Circa sportsbook operations manager Jeffrey Benson agrees, and he and his team opened Mahomes’ total rushing yards at 15½, knowing others had posted 19½ or 20, to lure action on over. They’re leery about that toe.

“Mahomes might be skittish, in terms of taking off and running, given what happened on the read-option earlier in the playoffs,” Benson says. “Nose tackle Vita Vea is back for Tampa, too, and the Bucs’ run defense is great. That’s been constantly bet over.”

Barton also likes over 3½ combined sacks, at -130. In eight of the previous 11 Super Bowls, at least four sacks have been recorded. Vegas capper Dana Lane and others are bullish on Chiefs tailback Darrel Williams’ first rush to generate fewer than 3œ yards, at -140.

Benson watched early money favor under 4½ receptions (even) for Bucs receiver Mike Evans, over 2½ players to have passes (+200) and Chiefs receiver Mecole Hardman to have under 29½ receiving yards (-110) and under 2½ receptions (-140).

Stewart, though, nabbed +1700 on Hardman to score the game’s first touchdown and laid -140 on Bucs quarterback Tom Brady throwing an interception.

Over the years, she has polished her approach to this game, believing it doesn’t deserve extra investment just because of its magnitude or its menagerie of side-show props.

“I get it, it’s fun. You want action,” she says. “Just make sure you don’t give away any profits from a good NFL season.”

Stewart made no pregame side or total wagers last year.

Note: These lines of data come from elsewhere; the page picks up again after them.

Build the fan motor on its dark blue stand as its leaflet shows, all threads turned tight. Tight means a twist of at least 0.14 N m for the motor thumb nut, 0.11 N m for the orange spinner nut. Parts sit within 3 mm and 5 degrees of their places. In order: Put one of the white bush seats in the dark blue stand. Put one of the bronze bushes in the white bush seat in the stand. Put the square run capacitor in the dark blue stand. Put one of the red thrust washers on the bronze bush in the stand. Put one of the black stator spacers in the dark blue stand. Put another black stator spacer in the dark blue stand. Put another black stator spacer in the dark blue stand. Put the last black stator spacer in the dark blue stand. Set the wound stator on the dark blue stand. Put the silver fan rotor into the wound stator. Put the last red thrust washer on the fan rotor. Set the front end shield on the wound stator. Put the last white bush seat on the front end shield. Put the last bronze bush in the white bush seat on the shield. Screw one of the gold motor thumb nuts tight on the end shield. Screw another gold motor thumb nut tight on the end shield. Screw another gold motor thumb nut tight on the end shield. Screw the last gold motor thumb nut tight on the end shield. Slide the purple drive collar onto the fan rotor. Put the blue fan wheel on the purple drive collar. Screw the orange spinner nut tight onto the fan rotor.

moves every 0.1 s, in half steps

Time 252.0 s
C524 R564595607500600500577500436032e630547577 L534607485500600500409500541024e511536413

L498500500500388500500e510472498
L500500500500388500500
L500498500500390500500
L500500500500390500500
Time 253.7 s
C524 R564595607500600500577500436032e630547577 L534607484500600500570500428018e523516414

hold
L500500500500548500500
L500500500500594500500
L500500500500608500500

She observed. When the Chiefs trailed by 10 late in the third quarter, she took them to win outright at an in-game price of +240. The Chiefs beat the 49ers 31-20.

“That will most likely be my approach this year,” Stewart says. “It just makes so much more sense.”

AN IDEAL FIT

Russ Goldich, Mitch’s brother, worked at Caesars, where he befriended Jeff Davis, director of its sportsbook trading. Russ promoted Mitch’s creation last year, and Caesars posted it for Super Bowl LIV.

It became the property’s single-biggest prop liability, in the high six figures. Of course, it didn’t happen. Davis moved to Circa, toting the beast with him. 

Circa is unique, with yes/no options on who will be MVP and who will score the first TD that nobody else offers. It even brought the popular Squares home game into the casino.

Match the last digits of the scores at the end of each of the first three quarters, or the final — 0-9 horizontally for the Chiefs, 0-9 vertically for the Bucs — and win big. If the game somehow ends, say, 32-22, the “2” and “2” square pays 250-to-1.

And Circa’s hold percentages usually are friendlier than the competition, all of which are direct charges from maverick owner Derek Stevens, who has revitalized downtown Las Vegas with his three properties.

“Our goal is to push the boundaries, to be as innovative as possible,” Benson says. “That’s kind of been our business model.” He called The Octopus coming to Circa “an ideal fit.”

Mitch Goldich attributes The Octopus name to pal Mike Wallace. DraftKings also posted it this week, pleasing Goldich like a proud papa.

“I’m looking forward to the day we have Octopus props every Sunday,” he says, “and players doing Octopus end-zone celebrations.”